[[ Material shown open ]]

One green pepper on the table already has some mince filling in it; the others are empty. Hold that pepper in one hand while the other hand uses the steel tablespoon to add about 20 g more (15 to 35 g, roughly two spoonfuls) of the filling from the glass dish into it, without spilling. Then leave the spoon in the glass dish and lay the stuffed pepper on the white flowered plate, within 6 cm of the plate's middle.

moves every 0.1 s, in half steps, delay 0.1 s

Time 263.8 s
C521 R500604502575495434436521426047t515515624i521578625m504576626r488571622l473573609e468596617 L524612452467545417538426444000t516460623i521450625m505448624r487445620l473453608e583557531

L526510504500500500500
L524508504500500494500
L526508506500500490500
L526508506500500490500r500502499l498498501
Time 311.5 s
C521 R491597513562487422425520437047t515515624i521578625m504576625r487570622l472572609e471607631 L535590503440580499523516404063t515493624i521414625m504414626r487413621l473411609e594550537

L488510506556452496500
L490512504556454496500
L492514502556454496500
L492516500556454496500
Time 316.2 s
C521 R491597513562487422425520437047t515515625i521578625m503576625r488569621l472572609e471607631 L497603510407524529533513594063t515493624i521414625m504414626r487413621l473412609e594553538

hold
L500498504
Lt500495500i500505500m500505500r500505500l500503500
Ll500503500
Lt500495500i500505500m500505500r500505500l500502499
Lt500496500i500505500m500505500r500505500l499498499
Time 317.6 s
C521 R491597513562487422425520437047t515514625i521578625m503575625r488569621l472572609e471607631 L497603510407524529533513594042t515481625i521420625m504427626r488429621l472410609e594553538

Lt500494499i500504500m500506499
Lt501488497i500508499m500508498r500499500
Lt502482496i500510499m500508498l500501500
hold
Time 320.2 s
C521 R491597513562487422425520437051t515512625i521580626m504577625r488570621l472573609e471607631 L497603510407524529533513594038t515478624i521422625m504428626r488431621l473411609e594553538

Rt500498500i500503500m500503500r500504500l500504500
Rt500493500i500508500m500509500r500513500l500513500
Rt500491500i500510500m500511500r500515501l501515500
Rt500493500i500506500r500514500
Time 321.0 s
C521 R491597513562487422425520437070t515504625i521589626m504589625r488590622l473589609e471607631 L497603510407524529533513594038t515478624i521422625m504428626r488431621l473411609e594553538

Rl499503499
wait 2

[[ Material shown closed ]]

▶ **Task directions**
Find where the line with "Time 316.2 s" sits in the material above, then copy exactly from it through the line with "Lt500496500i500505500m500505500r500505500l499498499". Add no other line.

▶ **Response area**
Time 316.2 s
C521 R491597513562487422425520437047t515515625i521578625m503576625r488569621l472572609e471607631 L497603510407524529533513594063t515493624i521414625m504414626r487413621l473412609e594553538

hold
L500498504
Lt500495500i500505500m500505500r500505500l500503500
Ll500503500
Lt500495500i500505500m500505500r500505500l500502499
Lt500496500i500505500m500505500r500505500l499498499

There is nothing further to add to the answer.